With Allen Ginsberg, John Kelly and William Margolis, Kaufman founded Beatitude magazine in North Beach, in 1959 (or ’65 or ’75 depending on the used resource). The magazine today exists in name and memory through Beatitude Broadside and Beatitude Press. Coupled with this accomplishment, and the creativity of his poetic performances, Kaufman read at Harvard and was nominated for the English Guinness Award.

However, as with so many Beats, Kaufman found himself addicted to drugs, in financial strife, and in frequent trouble with the law. Then when arrested in New York City for walking on the grass of Washington Square park, he was arrested and forced to undergo electro-shock therapy. So, with the assassination of JFK, Kaufman withdrew into silence. After the end of the war in ‘Nam, he regained some creativity, but soon went into a sort of retirement until his death in 1986.

He published three volumes of poetry, Solitudes Crowded With LonelinessGolden Sardine, and Ancient Rain: Poems 1956-1978. He published Golden Sardines, as well as a number of chapbooks in the mid-sixties, through City Lights. He also founded Beatitude and a variety of ‘Abomunist’ texts, including theAbomunist Manifesto.

Work

Kaufman’s poetry blends high English with street language, the structure and rhythm of African-American speech, surrealism, and the beat and improvisational qualities of jazz. He would recite his poetry aloud in the Coffee Gallery or in diners or during traffic jams, rarely writing them down, except perhaps in loose note form on napkins. Many listeners state that his best performances were done alongside a jazz musician.

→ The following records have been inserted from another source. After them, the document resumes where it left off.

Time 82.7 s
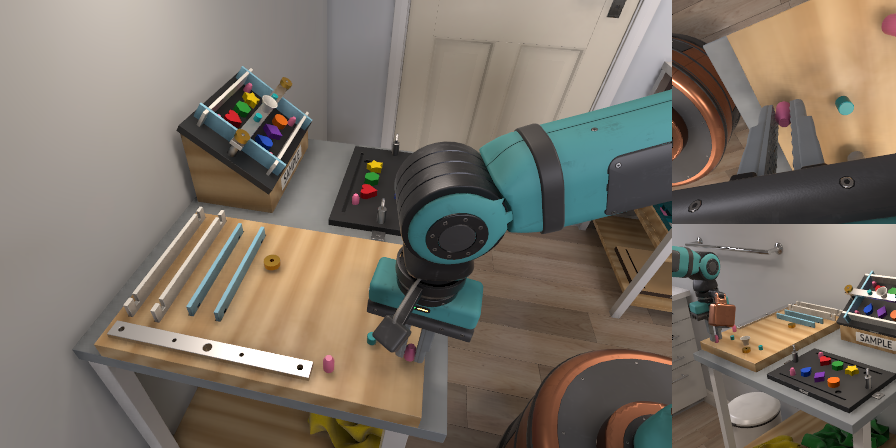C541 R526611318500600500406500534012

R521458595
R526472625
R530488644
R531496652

Naturally, for a poet so obsessed with the orality of his poems, Kaufman’s work reflects speaking patterns – and not just through reciting his poems aloud. The words that make up his poems are everyday words, and the rhythms reflect everyday speech, in keeping with the style of Walt Whitman, although imbuing it with contemporary streetwise language.

He frequently features in volumes of African-American and avant-garde poetry, but seems forgotten in the predominantly white world of Beat history. But I guess that although he embodied Beat ideals and poetics, he was extremely unique within the bohemian world and was so occupied with new poetic ideas that he is of greater interest to more specific schools of thought than the often overarching generality of Beat literature studies. Of course, more likely than that is the fact that he preferred to not write down his poetry. Conflicting sources would have us believe that Kaufman’s wives wrote his poems down on his behalf, and also that they encouraged him to write them down himself. Either way, published collections of his work only reveal a small section of the full body.

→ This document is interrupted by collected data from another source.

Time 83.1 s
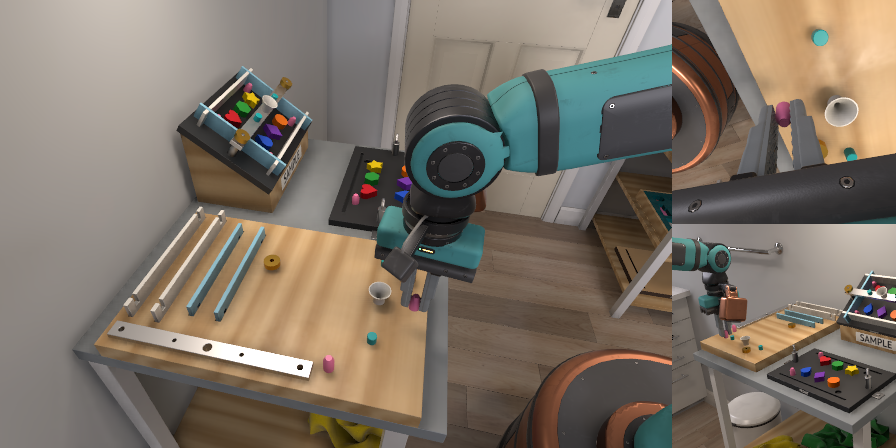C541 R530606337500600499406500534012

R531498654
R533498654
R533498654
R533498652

However, although it is mostly true that he was averse to writing down his poetry, a handwritten manuscript was found by incredible fortune in the burning rubble of a hotel fire, from which Kaufman had narrowly escaped. Many of these poems went into The Ancient Rain.

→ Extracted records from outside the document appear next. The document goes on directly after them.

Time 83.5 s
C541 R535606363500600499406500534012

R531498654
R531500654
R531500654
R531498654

But back to the poems… And Kaufman is frequently compared to twentieth century surrealist painters for his appreciation and use of strong and madly juxtaposed imagery. His use of symbolism is incredibly vivid and sensual. His Whitman-esque use of lists to build images imbued with sound, colour and feeling also draws upon Pound and W.C. Williams in its minimalist economy and effective conveyance. ‘Jazz Chick’ is a great example of such devices, and is easily available to read online.